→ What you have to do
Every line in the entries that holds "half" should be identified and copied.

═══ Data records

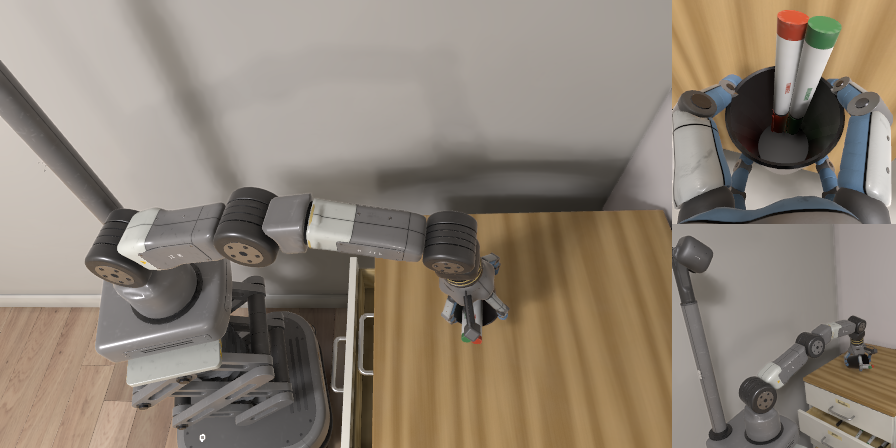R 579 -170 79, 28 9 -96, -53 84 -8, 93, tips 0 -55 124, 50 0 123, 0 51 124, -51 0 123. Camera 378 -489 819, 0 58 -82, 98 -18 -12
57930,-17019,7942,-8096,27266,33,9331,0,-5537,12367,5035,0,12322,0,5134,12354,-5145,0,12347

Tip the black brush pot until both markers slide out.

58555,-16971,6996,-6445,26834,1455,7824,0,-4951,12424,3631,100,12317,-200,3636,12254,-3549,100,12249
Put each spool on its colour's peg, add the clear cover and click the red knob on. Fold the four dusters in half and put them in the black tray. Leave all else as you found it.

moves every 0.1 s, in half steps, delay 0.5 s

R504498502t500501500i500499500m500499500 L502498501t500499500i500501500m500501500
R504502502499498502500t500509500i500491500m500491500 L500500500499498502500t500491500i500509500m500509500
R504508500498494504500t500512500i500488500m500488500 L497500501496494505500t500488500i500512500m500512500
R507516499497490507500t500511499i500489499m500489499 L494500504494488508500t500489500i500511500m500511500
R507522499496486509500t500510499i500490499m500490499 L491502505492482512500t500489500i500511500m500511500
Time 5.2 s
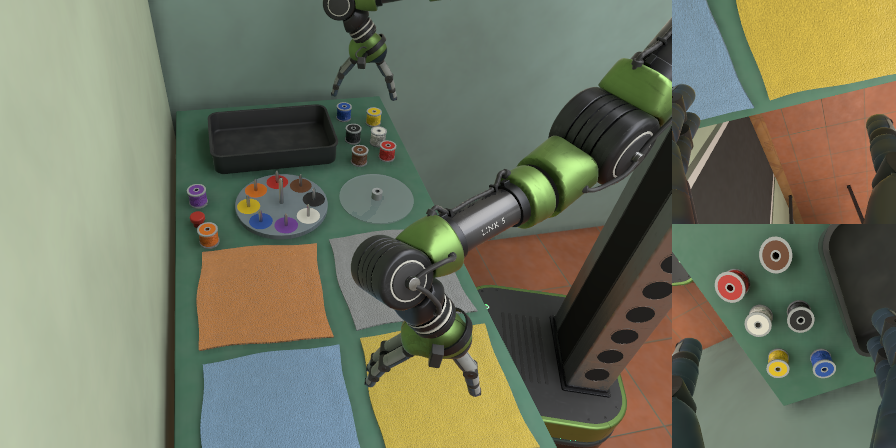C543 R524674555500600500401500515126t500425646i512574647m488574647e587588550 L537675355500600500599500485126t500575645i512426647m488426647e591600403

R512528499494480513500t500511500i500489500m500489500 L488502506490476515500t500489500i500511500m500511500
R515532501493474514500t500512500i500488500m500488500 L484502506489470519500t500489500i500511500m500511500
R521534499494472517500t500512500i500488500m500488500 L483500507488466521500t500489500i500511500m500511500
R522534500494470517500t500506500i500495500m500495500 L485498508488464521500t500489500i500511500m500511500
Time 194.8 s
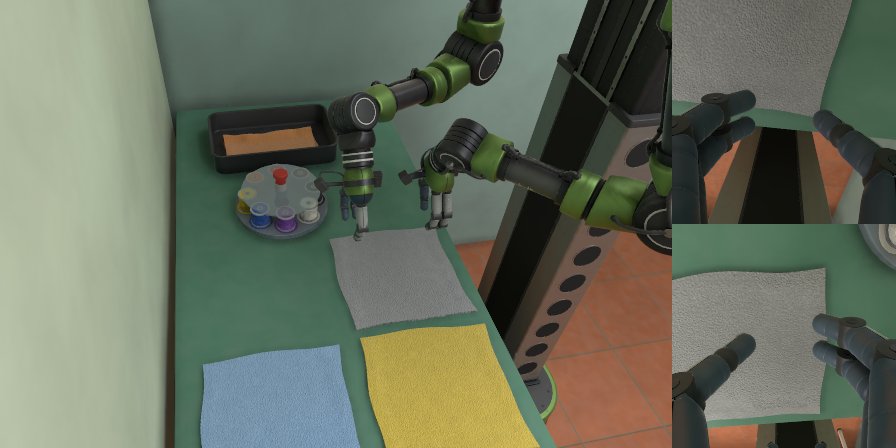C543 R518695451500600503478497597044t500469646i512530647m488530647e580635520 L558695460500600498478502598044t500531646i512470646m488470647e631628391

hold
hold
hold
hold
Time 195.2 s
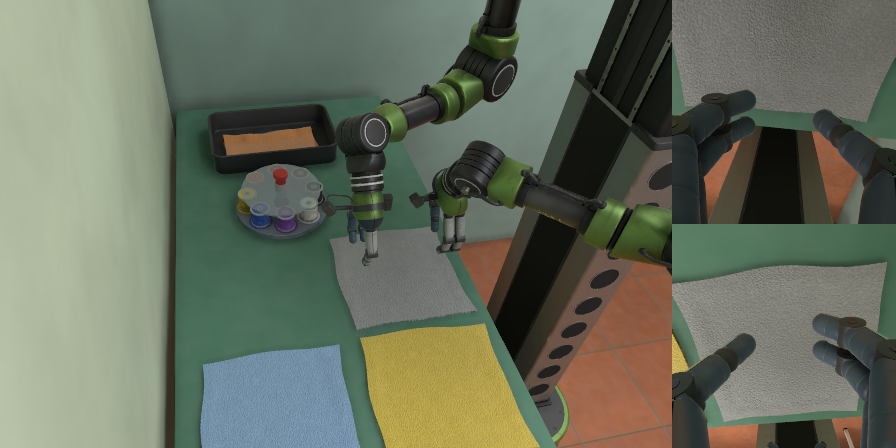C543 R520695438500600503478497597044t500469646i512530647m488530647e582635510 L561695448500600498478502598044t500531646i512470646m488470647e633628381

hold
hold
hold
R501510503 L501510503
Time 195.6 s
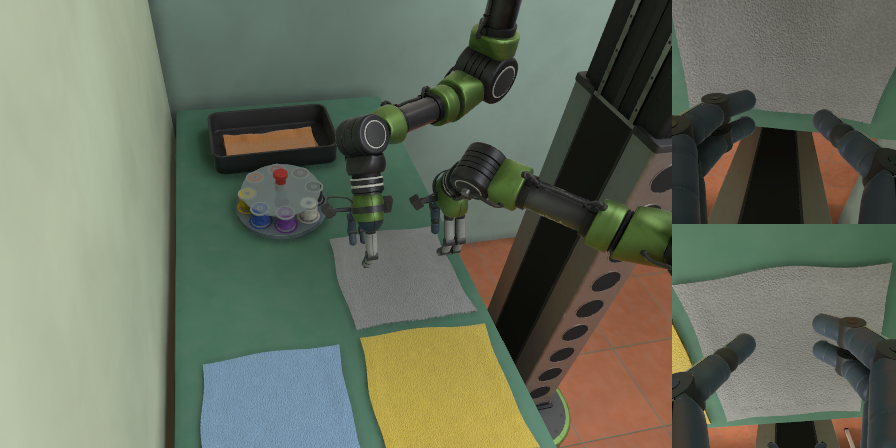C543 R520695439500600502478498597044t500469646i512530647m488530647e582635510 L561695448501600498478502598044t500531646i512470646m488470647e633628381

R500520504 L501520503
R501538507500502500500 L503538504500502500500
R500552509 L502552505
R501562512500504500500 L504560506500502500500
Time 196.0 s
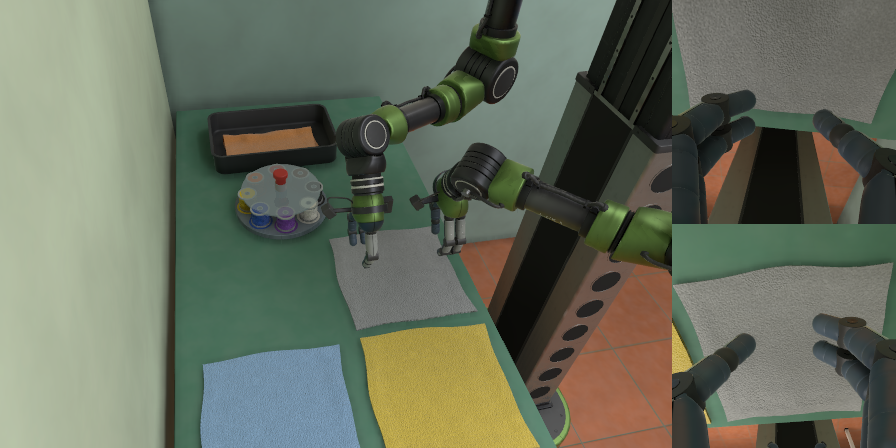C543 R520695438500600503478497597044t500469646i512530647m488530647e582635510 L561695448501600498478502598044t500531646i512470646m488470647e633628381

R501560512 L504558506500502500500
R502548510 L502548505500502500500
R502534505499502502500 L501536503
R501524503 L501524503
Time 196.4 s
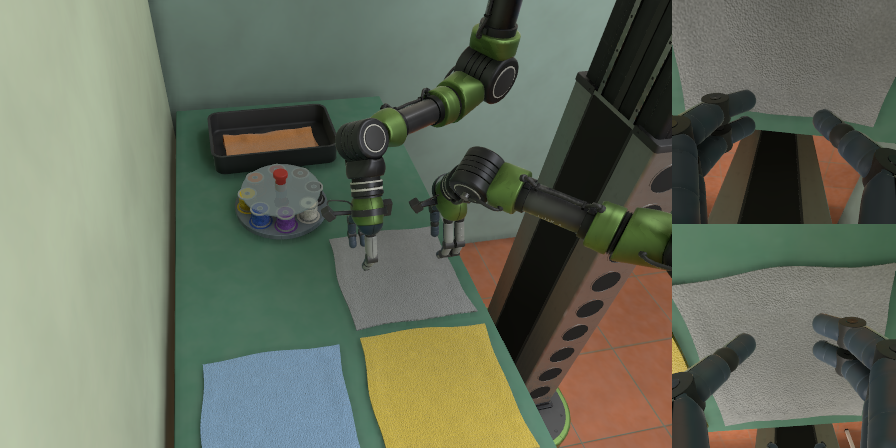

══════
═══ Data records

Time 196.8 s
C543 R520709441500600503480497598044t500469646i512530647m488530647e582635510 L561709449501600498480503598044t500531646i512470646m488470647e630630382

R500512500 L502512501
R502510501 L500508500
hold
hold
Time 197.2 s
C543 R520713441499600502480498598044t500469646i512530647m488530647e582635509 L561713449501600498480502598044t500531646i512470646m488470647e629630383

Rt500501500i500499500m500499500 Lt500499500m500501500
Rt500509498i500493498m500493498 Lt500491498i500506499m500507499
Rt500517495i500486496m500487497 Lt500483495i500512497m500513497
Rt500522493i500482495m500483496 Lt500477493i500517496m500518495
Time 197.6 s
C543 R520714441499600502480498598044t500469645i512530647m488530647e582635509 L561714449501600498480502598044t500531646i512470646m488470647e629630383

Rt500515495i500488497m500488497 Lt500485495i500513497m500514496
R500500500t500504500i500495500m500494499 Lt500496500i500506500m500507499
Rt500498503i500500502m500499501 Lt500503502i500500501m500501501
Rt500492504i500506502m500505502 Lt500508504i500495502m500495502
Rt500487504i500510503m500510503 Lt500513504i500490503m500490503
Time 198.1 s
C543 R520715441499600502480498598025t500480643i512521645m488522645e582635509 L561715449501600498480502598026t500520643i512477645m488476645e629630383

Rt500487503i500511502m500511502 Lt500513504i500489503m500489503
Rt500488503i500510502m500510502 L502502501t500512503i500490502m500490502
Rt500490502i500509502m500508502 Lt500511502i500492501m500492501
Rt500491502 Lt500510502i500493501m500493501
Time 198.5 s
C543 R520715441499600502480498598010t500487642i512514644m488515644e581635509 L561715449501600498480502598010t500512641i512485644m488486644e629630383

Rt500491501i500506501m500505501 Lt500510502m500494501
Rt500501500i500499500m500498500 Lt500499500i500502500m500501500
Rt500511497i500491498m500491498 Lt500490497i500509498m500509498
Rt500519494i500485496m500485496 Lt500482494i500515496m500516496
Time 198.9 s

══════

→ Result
Put each spool on its colour's peg, add the clear cover and click the red knob on. Fold the four dusters in half and put them in the black tray. Leave all else as you found it.
moves every 0.1 s, in half steps, delay 0.5 s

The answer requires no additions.